Witt: Raising the smoking age to 21 isn’t the best solution
Published 10:34 am Tuesday, December 31, 2019
Apparently, the U.S. Congress introduced legislation to increase the smoking age to 21. This may be due, in part, to the increasing number of episodes of illness — and occasional death — related to vaping (an assumed safer alternative to smoking) and the increasing number of youth who are partaking of the practice at younger and younger ages.
In the first place, this legislation was tacked on to the latest spending proposal which includes a large pot of largesse for Senator Mitch McConnell, who was pushing for the higher legal age for purchasing tobacco products. He also gets $6 billion to support the coal miners’ pension fund and $410 million for a new veterans hospital in Louisville. Of course these projects just happen to come to fruition in the year that the senator is facing reelection.
There are approximately 400 bills languishing in the Senate, which have been passed bi-laterally in the House. But the majority leader has virtually total control over what comes to the floor of the Senate and he apparently sees no urgency in dealing with these 400 other bills when he can make himself look good in the eyes of his constituents by channeling money into state projects.
The question remains: why should legislation raising the minimum age for purchasing tobacco products be buried in legislation dealing with spending?
But back to the issue of increasing the minimum age to purchase tobacco products.
Do our Congressional representatives think raising the legal age to smoke is going to curtail this pernicious habit, or are they catering to the clamor to do something about the rising death toll and debilitating illnesses associated with smoking and vaping and trying to make the American public believe they care about this issue?

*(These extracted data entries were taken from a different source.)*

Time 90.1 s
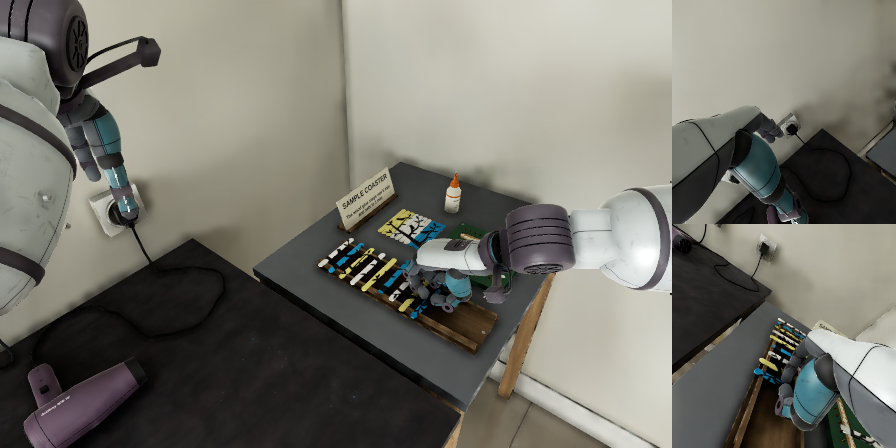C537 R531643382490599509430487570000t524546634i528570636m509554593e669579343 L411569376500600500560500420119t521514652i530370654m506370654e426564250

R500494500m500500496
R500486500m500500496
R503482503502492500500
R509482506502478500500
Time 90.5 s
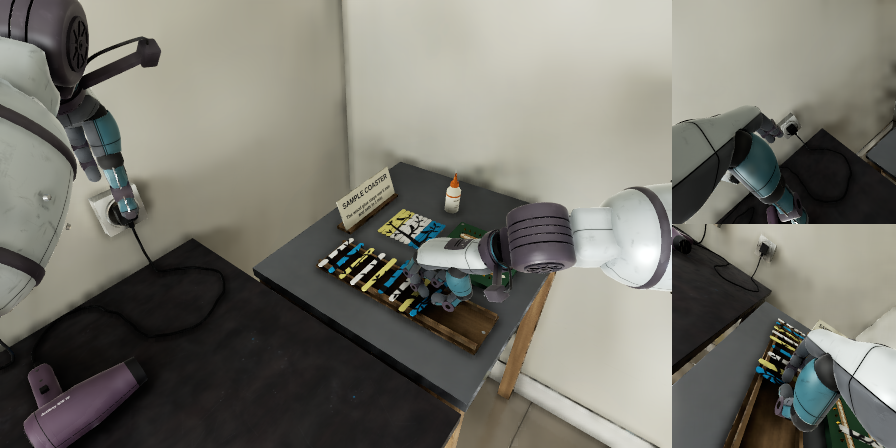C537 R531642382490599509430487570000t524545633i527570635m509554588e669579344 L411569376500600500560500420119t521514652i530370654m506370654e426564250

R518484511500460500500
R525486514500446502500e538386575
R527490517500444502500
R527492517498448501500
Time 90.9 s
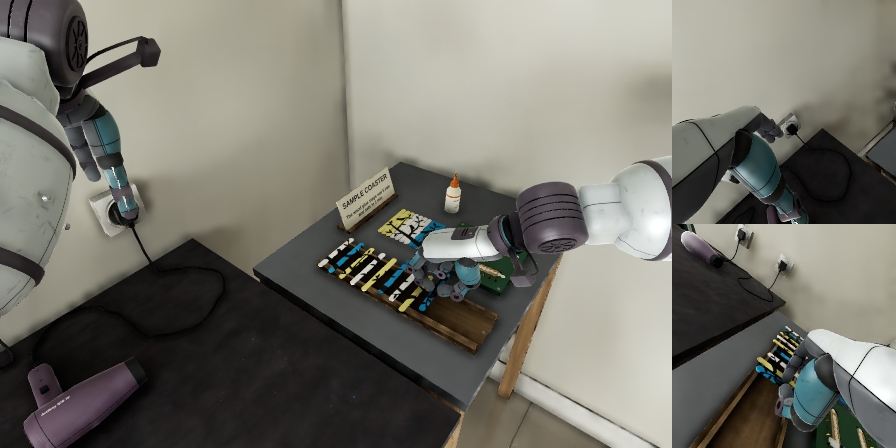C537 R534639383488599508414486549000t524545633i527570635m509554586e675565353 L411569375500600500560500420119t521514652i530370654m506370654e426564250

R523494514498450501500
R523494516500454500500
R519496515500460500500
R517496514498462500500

Maybe raising the age limit would mitigate the problem. Only time will tell. With the current age limit set at 18, it has done little to stop smoking amongst the younger generation which seems able to acquire cigarettes easily enough.
Earlier legislation requiring cigarette manufacturers to post warnings on each pack of cigarettes also did little to reduce the problem. And the absolutely ludicrous price of cigarettes these days, mostly fueled by higher state taxes doesn’t seem to be having much effect either.

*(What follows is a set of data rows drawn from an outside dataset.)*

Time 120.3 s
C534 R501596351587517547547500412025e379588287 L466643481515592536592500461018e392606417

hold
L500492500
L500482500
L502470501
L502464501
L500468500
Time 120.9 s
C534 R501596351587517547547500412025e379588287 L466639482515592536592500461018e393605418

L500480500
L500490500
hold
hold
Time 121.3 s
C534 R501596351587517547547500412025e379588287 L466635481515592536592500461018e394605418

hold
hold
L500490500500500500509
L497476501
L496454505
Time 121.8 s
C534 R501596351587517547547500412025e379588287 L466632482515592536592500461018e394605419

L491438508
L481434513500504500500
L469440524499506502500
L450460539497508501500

The American society — and the American government — needs to make up its collective mind about just when a person has reached an age mature enough to make his or her own decisions.

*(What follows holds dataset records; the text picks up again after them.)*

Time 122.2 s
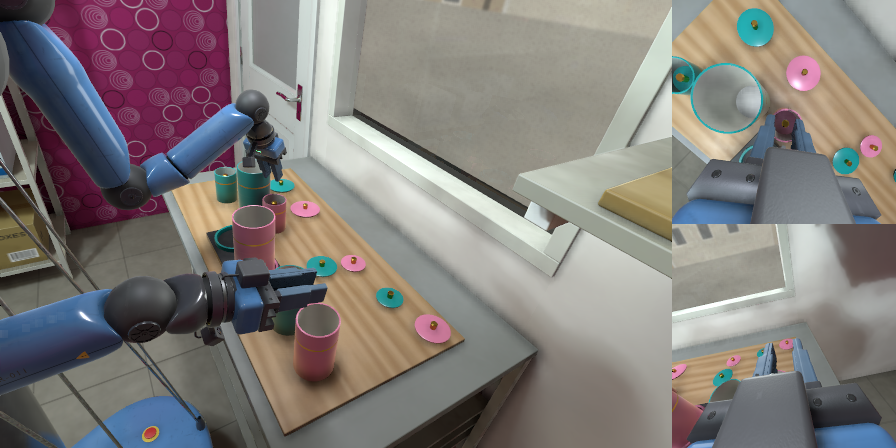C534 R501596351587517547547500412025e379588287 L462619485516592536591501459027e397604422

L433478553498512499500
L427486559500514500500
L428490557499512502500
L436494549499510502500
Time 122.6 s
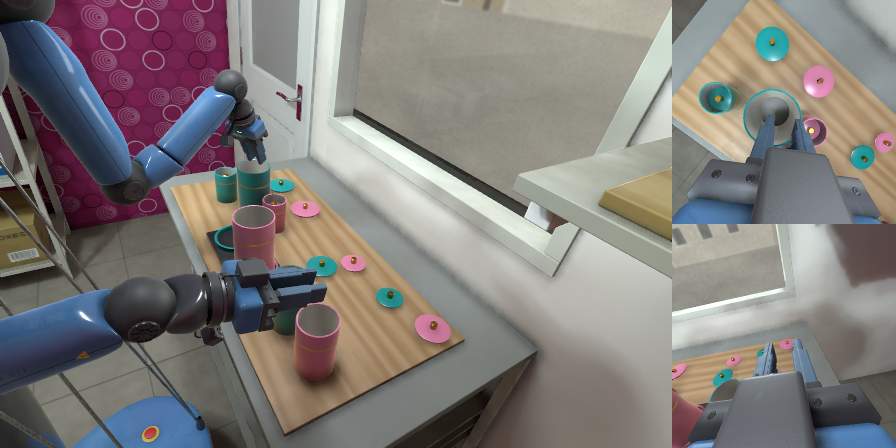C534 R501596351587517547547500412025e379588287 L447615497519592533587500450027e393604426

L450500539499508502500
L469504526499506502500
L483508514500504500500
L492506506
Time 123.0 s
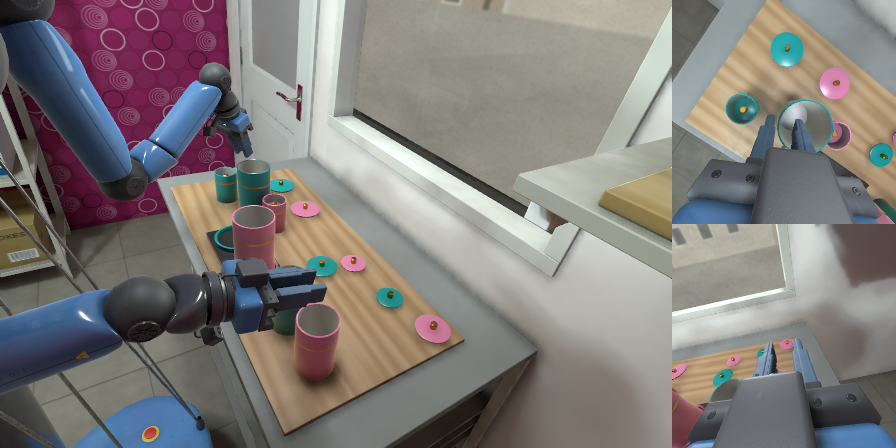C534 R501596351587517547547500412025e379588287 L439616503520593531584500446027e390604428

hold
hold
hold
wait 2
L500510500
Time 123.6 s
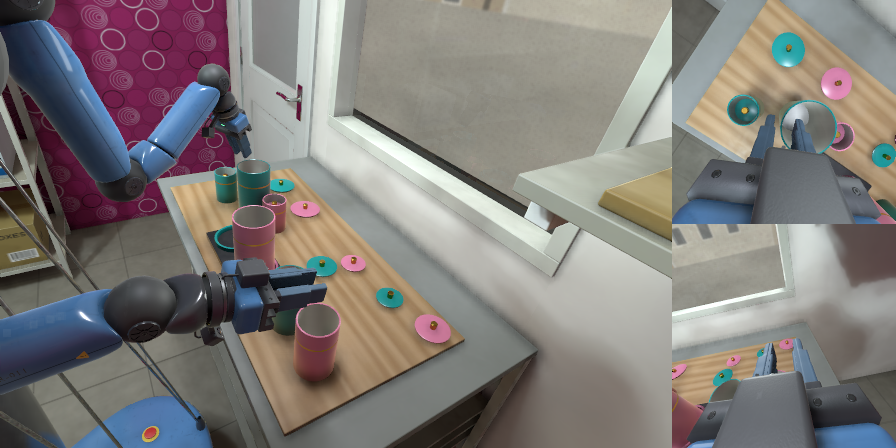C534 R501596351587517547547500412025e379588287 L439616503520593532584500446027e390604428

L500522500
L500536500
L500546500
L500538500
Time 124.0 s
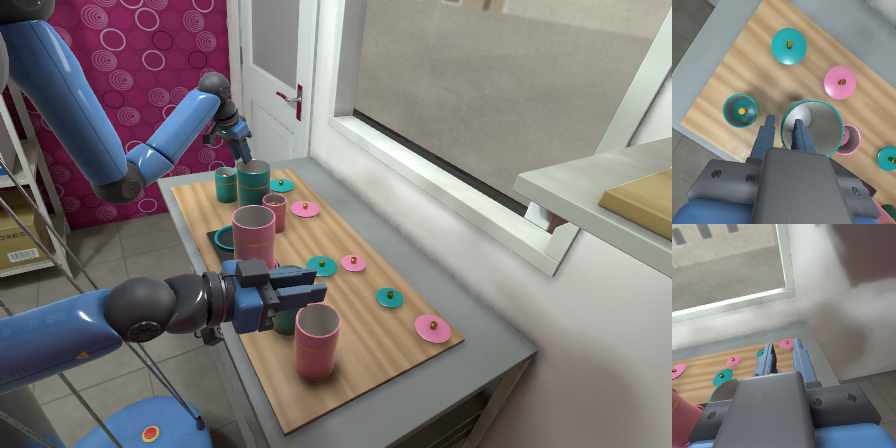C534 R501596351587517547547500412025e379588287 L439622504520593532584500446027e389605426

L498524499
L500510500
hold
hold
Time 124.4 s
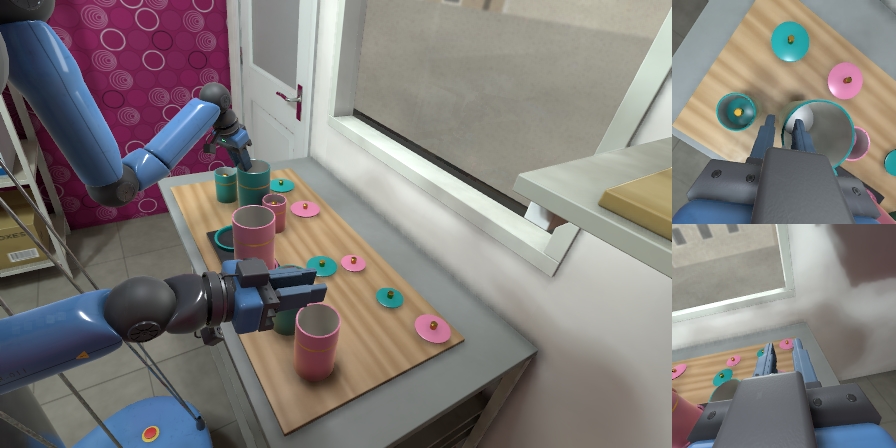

People can legally wed at age 18. They can legally drive at 18. They can vote at 18 (after the 26th amendment was ratified in 1971), and they can be sent off to die in wars at 18.
Of course, most states require one to be 21 to purchase alcohol, which creates the irony of expecting someone to die for their country at 18, but not allowed to buy a beer.
At several points in this nation’s history, it was decided the age of 18 was sufficient to label a person as an adult. Adults should be able to make about their lives.
It is time for society and government to quit trying to control every aspect of our lives.
They may make stupid choices — like smoking and vaping. But if the goal is to curtail these practices, then make the products illegal, like in prohibition, but quit nipping around the edges of the problem and pretending a solution has been found.
History tells us how successful that idea was.